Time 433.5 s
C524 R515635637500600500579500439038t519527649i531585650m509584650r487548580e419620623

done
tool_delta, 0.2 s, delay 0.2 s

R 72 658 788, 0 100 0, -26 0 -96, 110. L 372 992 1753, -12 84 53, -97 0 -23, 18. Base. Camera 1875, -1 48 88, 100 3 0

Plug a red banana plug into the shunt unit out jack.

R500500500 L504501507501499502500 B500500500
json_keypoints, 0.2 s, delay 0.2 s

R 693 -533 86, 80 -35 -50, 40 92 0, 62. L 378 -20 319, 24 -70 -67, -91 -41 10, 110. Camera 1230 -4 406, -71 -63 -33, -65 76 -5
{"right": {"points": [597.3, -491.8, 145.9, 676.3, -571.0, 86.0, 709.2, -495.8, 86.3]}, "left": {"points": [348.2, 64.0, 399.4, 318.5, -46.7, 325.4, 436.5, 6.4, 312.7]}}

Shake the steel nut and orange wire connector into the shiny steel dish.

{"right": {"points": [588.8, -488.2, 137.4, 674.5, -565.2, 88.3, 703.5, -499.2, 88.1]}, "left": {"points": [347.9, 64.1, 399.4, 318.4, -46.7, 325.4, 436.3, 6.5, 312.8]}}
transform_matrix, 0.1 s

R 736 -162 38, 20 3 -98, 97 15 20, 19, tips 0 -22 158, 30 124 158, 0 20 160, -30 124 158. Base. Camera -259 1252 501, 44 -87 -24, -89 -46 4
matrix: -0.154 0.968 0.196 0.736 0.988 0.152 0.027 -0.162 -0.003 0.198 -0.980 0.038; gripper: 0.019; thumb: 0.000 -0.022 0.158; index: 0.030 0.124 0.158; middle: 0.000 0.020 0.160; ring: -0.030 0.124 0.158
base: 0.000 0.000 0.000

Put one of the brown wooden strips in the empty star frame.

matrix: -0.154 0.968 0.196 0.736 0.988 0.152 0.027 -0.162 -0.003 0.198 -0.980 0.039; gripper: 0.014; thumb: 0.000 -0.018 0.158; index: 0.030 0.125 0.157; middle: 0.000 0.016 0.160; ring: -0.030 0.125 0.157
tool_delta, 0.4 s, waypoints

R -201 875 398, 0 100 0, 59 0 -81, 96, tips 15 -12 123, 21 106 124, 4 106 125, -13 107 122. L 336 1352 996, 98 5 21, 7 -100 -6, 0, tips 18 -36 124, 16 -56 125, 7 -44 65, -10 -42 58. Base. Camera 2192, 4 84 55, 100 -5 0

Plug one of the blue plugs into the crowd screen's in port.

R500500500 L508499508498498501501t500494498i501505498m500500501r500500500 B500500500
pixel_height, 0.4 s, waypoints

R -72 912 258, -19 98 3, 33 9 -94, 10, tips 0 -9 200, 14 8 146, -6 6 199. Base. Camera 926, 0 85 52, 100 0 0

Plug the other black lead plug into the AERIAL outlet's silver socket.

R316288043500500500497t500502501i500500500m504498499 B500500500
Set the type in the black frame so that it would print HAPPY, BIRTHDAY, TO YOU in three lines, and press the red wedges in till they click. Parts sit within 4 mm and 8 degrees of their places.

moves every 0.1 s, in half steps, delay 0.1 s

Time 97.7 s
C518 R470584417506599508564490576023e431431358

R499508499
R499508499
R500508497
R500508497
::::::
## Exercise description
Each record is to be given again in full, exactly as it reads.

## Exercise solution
Time 433.5 s
C524 R515635637500600500579500439038t519527649i531585650m509584650r487548580e419620623

done
tool_delta, 0.2 s, delay 0.2 s

R 72 658 788, 0 100 0, -26 0 -96, 110. L 372 992 1753, -12 84 53, -97 0 -23, 18. Base. Camera 1875, -1 48 88, 100 3 0

Plug a red banana plug into the shunt unit out jack.

R500500500 L504501507501499502500 B500500500
json_keypoints, 0.2 s, delay 0.2 s

R 693 -533 86, 80 -35 -50, 40 92 0, 62. L 378 -20 319, 24 -70 -67, -91 -41 10, 110. Camera 1230 -4 406, -71 -63 -33, -65 76 -5
{"right": {"points": [597.3, -491.8, 145.9, 676.3, -571.0, 86.0, 709.2, -495.8, 86.3]}, "left": {"points": [348.2, 64.0, 399.4, 318.5, -46.7, 325.4, 436.5, 6.4, 312.7]}}

Shake the steel nut and orange wire connector into the shiny steel dish.

{"right": {"points": [588.8, -488.2, 137.4, 674.5, -565.2, 88.3, 703.5, -499.2, 88.1]}, "left": {"points": [347.9, 64.1, 399.4, 318.4, -46.7, 325.4, 436.3, 6.5, 312.8]}}
transform_matrix, 0.1 s

R 736 -162 38, 20 3 -98, 97 15 20, 19, tips 0 -22 158, 30 124 158, 0 20 160, -30 124 158. Base. Camera -259 1252 501, 44 -87 -24, -89 -46 4
matrix: -0.154 0.968 0.196 0.736 0.988 0.152 0.027 -0.162 -0.003 0.198 -0.980 0.038; gripper: 0.019; thumb: 0.000 -0.022 0.158; index: 0.030 0.124 0.158; middle: 0.000 0.020 0.160; ring: -0.030 0.124 0.158
base: 0.000 0.000 0.000

Put one of the brown wooden strips in the empty star frame.

matrix: -0.154 0.968 0.196 0.736 0.988 0.152 0.027 -0.162 -0.003 0.198 -0.980 0.039; gripper: 0.014; thumb: 0.000 -0.018 0.158; index: 0.030 0.125 0.157; middle: 0.000 0.016 0.160; ring: -0.030 0.125 0.157
tool_delta, 0.4 s, waypoints

R -201 875 398, 0 100 0, 59 0 -81, 96, tips 15 -12 123, 21 106 124, 4 106 125, -13 107 122. L 336 1352 996, 98 5 21, 7 -100 -6, 0, tips 18 -36 124, 16 -56 125, 7 -44 65, -10 -42 58. Base. Camera 2192, 4 84 55, 100 -5 0

Plug one of the blue plugs into the crowd screen's in port.

R500500500 L508499508498498501501t500494498i501505498m500500501r500500500 B500500500
pixel_height, 0.4 s, waypoints

R -72 912 258, -19 98 3, 33 9 -94, 10, tips 0 -9 200, 14 8 146, -6 6 199. Base. Camera 926, 0 85 52, 100 0 0

Plug the other black lead plug into the AERIAL outlet's silver socket.

R316288043500500500497t500502501i500500500m504498499 B500500500
Set the type in the black frame so that it would print HAPPY, BIRTHDAY, TO YOU in three lines, and press the red wedges in till they click. Parts sit within 4 mm and 8 degrees of their places.

moves every 0.1 s, in half steps, delay 0.1 s

Time 97.7 s
C518 R470584417506599508564490576023e431431358

R499508499
R499508499
R500508497
R500508497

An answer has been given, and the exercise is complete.